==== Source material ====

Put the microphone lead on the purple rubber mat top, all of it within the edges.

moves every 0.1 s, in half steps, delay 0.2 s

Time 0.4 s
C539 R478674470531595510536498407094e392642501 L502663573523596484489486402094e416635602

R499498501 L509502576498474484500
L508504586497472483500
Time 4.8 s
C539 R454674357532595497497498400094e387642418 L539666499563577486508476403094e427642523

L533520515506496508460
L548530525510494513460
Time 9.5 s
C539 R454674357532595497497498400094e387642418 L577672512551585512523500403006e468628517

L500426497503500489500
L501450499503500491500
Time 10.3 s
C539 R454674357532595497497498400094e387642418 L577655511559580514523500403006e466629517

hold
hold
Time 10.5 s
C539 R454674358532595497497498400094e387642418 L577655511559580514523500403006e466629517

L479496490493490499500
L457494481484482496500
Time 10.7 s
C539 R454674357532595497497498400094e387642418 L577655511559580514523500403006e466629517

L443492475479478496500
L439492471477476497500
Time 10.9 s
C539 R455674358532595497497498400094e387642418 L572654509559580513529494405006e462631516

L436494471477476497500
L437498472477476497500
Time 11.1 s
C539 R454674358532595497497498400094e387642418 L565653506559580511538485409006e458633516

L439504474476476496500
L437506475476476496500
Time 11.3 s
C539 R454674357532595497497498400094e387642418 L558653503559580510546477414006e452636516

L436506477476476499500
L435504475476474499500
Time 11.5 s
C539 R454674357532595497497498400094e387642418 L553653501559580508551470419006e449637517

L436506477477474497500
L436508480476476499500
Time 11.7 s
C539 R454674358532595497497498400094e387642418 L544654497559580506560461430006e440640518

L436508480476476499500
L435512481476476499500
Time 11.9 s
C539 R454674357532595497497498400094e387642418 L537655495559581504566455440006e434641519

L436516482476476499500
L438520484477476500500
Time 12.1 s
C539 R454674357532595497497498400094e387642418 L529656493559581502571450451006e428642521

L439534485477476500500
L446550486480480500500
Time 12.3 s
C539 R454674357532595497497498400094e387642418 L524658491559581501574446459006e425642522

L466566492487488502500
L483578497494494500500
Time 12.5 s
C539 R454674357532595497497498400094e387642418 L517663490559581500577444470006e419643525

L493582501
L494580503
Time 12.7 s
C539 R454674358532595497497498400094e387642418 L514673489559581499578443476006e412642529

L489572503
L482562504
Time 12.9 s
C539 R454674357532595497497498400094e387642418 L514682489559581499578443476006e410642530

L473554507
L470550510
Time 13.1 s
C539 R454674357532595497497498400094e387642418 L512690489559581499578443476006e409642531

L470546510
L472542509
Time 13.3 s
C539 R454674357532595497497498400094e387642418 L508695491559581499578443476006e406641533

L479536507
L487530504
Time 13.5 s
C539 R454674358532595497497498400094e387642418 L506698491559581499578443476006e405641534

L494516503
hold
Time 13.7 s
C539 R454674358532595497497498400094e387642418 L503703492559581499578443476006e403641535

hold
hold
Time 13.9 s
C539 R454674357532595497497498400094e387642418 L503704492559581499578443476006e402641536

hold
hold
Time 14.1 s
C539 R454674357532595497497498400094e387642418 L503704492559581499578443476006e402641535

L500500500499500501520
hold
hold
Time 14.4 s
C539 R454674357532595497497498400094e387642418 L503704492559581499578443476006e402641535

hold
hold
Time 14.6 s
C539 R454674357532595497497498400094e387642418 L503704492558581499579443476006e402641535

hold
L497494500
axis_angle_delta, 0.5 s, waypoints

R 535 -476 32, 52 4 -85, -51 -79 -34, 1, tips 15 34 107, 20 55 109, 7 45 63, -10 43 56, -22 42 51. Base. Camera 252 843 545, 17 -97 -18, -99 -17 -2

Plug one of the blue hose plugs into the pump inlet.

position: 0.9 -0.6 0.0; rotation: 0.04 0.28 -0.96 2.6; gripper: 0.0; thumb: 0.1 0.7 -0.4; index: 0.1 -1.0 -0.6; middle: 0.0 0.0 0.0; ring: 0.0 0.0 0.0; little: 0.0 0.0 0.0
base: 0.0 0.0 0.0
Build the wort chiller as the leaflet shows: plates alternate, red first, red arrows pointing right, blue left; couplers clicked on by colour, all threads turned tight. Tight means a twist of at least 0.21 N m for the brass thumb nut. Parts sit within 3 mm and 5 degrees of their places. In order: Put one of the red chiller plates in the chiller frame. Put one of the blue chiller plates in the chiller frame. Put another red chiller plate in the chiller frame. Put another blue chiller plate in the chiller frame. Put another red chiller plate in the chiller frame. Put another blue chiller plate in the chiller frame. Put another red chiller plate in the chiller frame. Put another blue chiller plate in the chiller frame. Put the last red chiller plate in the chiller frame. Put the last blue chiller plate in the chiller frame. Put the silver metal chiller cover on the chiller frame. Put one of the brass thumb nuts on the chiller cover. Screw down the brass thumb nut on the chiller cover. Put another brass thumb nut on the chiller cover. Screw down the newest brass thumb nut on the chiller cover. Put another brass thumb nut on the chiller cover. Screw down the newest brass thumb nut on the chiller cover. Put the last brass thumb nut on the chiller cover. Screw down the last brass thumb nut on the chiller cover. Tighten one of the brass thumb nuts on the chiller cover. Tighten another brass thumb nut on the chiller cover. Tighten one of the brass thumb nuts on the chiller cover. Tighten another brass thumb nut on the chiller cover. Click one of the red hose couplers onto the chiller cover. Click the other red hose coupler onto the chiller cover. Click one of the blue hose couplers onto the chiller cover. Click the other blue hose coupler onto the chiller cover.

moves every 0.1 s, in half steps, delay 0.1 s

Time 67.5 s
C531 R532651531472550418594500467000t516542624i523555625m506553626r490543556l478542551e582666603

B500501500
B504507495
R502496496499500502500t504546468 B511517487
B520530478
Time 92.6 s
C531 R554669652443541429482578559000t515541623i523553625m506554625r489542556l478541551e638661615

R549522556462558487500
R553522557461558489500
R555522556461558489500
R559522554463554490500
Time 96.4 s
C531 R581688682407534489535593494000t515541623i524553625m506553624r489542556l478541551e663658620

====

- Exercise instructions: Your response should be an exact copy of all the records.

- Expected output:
Put the microphone lead on the purple rubber mat top, all of it within the edges.

moves every 0.1 s, in half steps, delay 0.2 s

Time 0.4 s
C539 R478674470531595510536498407094e392642501 L502663573523596484489486402094e416635602

R499498501 L509502576498474484500
L508504586497472483500
Time 4.8 s
C539 R454674357532595497497498400094e387642418 L539666499563577486508476403094e427642523

L533520515506496508460
L548530525510494513460
Time 9.5 s
C539 R454674357532595497497498400094e387642418 L577672512551585512523500403006e468628517

L500426497503500489500
L501450499503500491500
Time 10.3 s
C539 R454674357532595497497498400094e387642418 L577655511559580514523500403006e466629517

hold
hold
Time 10.5 s
C539 R454674358532595497497498400094e387642418 L577655511559580514523500403006e466629517

L479496490493490499500
L457494481484482496500
Time 10.7 s
C539 R454674357532595497497498400094e387642418 L577655511559580514523500403006e466629517

L443492475479478496500
L439492471477476497500
Time 10.9 s
C539 R455674358532595497497498400094e387642418 L572654509559580513529494405006e462631516

L436494471477476497500
L437498472477476497500
Time 11.1 s
C539 R454674358532595497497498400094e387642418 L565653506559580511538485409006e458633516

L439504474476476496500
L437506475476476496500
Time 11.3 s
C539 R454674357532595497497498400094e387642418 L558653503559580510546477414006e452636516

L436506477476476499500
L435504475476474499500
Time 11.5 s
C539 R454674357532595497497498400094e387642418 L553653501559580508551470419006e449637517

L436506477477474497500
L436508480476476499500
Time 11.7 s
C539 R454674358532595497497498400094e387642418 L544654497559580506560461430006e440640518

L436508480476476499500
L435512481476476499500
Time 11.9 s
C539 R454674357532595497497498400094e387642418 L537655495559581504566455440006e434641519

L436516482476476499500
L438520484477476500500
Time 12.1 s
C539 R454674357532595497497498400094e387642418 L529656493559581502571450451006e428642521

L439534485477476500500
L446550486480480500500
Time 12.3 s
C539 R454674357532595497497498400094e387642418 L524658491559581501574446459006e425642522

L466566492487488502500
L483578497494494500500
Time 12.5 s
C539 R454674357532595497497498400094e387642418 L517663490559581500577444470006e419643525

L493582501
L494580503
Time 12.7 s
C539 R454674358532595497497498400094e387642418 L514673489559581499578443476006e412642529

L489572503
L482562504
Time 12.9 s
C539 R454674357532595497497498400094e387642418 L514682489559581499578443476006e410642530

L473554507
L470550510
Time 13.1 s
C539 R454674357532595497497498400094e387642418 L512690489559581499578443476006e409642531

L470546510
L472542509
Time 13.3 s
C539 R454674357532595497497498400094e387642418 L508695491559581499578443476006e406641533

L479536507
L487530504
Time 13.5 s
C539 R454674358532595497497498400094e387642418 L506698491559581499578443476006e405641534

L494516503
hold
Time 13.7 s
C539 R454674358532595497497498400094e387642418 L503703492559581499578443476006e403641535

hold
hold
Time 13.9 s
C539 R454674357532595497497498400094e387642418 L503704492559581499578443476006e402641536

hold
hold
Time 14.1 s
C539 R454674357532595497497498400094e387642418 L503704492559581499578443476006e402641535

L500500500499500501520
hold
hold
Time 14.4 s
C539 R454674357532595497497498400094e387642418 L503704492559581499578443476006e402641535

hold
hold
Time 14.6 s
C539 R454674357532595497497498400094e387642418 L503704492558581499579443476006e402641535

hold
L497494500
axis_angle_delta, 0.5 s, waypoints

R 535 -476 32, 52 4 -85, -51 -79 -34, 1, tips 15 34 107, 20 55 109, 7 45 63, -10 43 56, -22 42 51. Base. Camera 252 843 545, 17 -97 -18, -99 -17 -2

Plug one of the blue hose plugs into the pump inlet.

position: 0.9 -0.6 0.0; rotation: 0.04 0.28 -0.96 2.6; gripper: 0.0; thumb: 0.1 0.7 -0.4; index: 0.1 -1.0 -0.6; middle: 0.0 0.0 0.0; ring: 0.0 0.0 0.0; little: 0.0 0.0 0.0
base: 0.0 0.0 0.0
Build the wort chiller as the leaflet shows: plates alternate, red first, red arrows pointing right, blue left; couplers clicked on by colour, all threads turned tight. Tight means a twist of at least 0.21 N m for the brass thumb nut. Parts sit within 3 mm and 5 degrees of their places. In order: Put one of the red chiller plates in the chiller frame. Put one of the blue chiller plates in the chiller frame. Put another red chiller plate in the chiller frame. Put another blue chiller plate in the chiller frame. Put another red chiller plate in the chiller frame. Put another blue chiller plate in the chiller frame. Put another red chiller plate in the chiller frame. Put another blue chiller plate in the chiller frame. Put the last red chiller plate in the chiller frame. Put the last blue chiller plate in the chiller frame. Put the silver metal chiller cover on the chiller frame. Put one of the brass thumb nuts on the chiller cover. Screw down the brass thumb nut on the chiller cover. Put another brass thumb nut on the chiller cover. Screw down the newest brass thumb nut on the chiller cover. Put another brass thumb nut on the chiller cover. Screw down the newest brass thumb nut on the chiller cover. Put the last brass thumb nut on the chiller cover. Screw down the last brass thumb nut on the chiller cover. Tighten one of the brass thumb nuts on the chiller cover. Tighten another brass thumb nut on the chiller cover. Tighten one of the brass thumb nuts on the chiller cover. Tighten another brass thumb nut on the chiller cover. Click one of the red hose couplers onto the chiller cover. Click the other red hose coupler onto the chiller cover. Click one of the blue hose couplers onto the chiller cover. Click the other blue hose coupler onto the chiller cover.

moves every 0.1 s, in half steps, delay 0.1 s

Time 67.5 s
C531 R532651531472550418594500467000t516542624i523555625m506553626r490543556l478542551e582666603

B500501500
B504507495
R502496496499500502500t504546468 B511517487
B520530478
Time 92.6 s
C531 R554669652443541429482578559000t515541623i523553625m506554625r489542556l478541551e638661615

R549522556462558487500
R553522557461558489500
R555522556461558489500
R559522554463554490500
Time 96.4 s
C531 R581688682407534489535593494000t515541623i524553625m506553624r489542556l478541551e663658620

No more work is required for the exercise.